The Greek negotiations dominated the economic news over the past week. After a lot of volatility, the net effect was that mortgage rates ended a little higher.
Greek officials and creditors did not reach an agreement prior to the key deadline of June 30, meaning that Greece was unable to repay its debts. Instead, Greek leaders scheduled a referendum for July 5 to let voters decide whether to accept unpopular reform measures required by creditors or risk an exit from the European Union. The situation remains fluid and likely will continue to produce volatility in financial markets.
In the most recent national mortgage survey by Bankrate, the average 30-year fixed-rate mortgage increased from 4.13% to 4.16% with many industry experts predicting the rate would continue to increase. However, this was before the most recent Greek financial turmoil made headlines.
The Washington Post reported that the potential prolonged Greek crisis could create a flight-to-safety in U.S. Treasury bonds, which in turn could lower rates. Typically, when bond prices increase, interest rates and yields fall. Thus, if investors start flocking to bonds, mortgage rates could decrease.
Home Sales Increase
An indicator of future home sales released this week suggested that improvement in housing market activity will continue. May pending home sales rose to the highest level since April 2006 and were 10% higher than a year ago. This is significant since the report measures contracts signed for previously owned homes, which include roughly 90% of the housing market. Strong job gains and high consumer confidence are boosting home sales.
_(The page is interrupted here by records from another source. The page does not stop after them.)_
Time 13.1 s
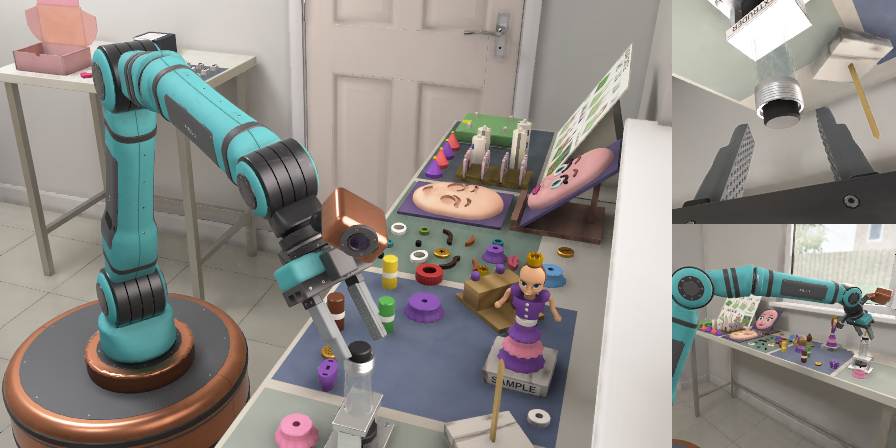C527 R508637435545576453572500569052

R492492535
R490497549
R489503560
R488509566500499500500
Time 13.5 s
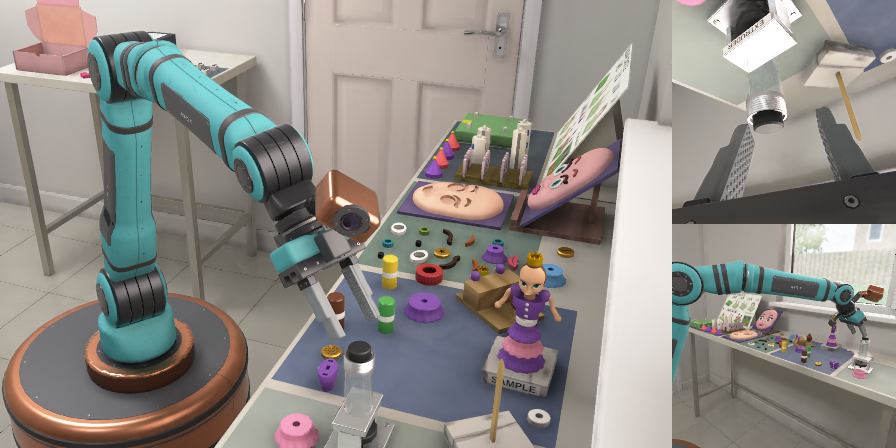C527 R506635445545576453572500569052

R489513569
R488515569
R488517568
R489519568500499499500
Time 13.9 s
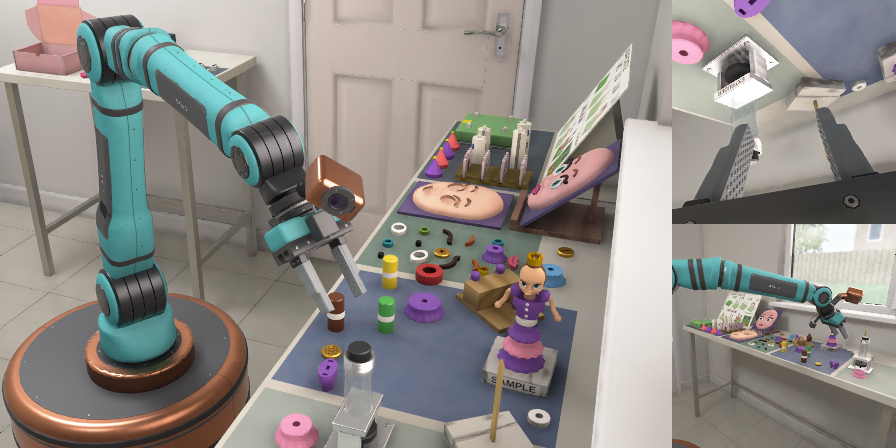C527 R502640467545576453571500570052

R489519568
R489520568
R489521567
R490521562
Upcoming Key Economic Data
Looking ahead, investors will continue to watch what happens in Greece. In the U.S., the key monthly employment report is scheduled for July 2. Both job gains and wage inflation will be important. After that, ISM Services will be released on Monday. Another big labor market report, the JOLTS data, will come out on Tuesday. This measures job openings and labor turnover rates. The detailed minutes from the June 17 Fed meeting will be released on Wednesday. In addition, there will be Treasury auctions on Tuesday, Wednesday and Thursday. Mortgage markets are closed on July 3 in observance of Independence Day.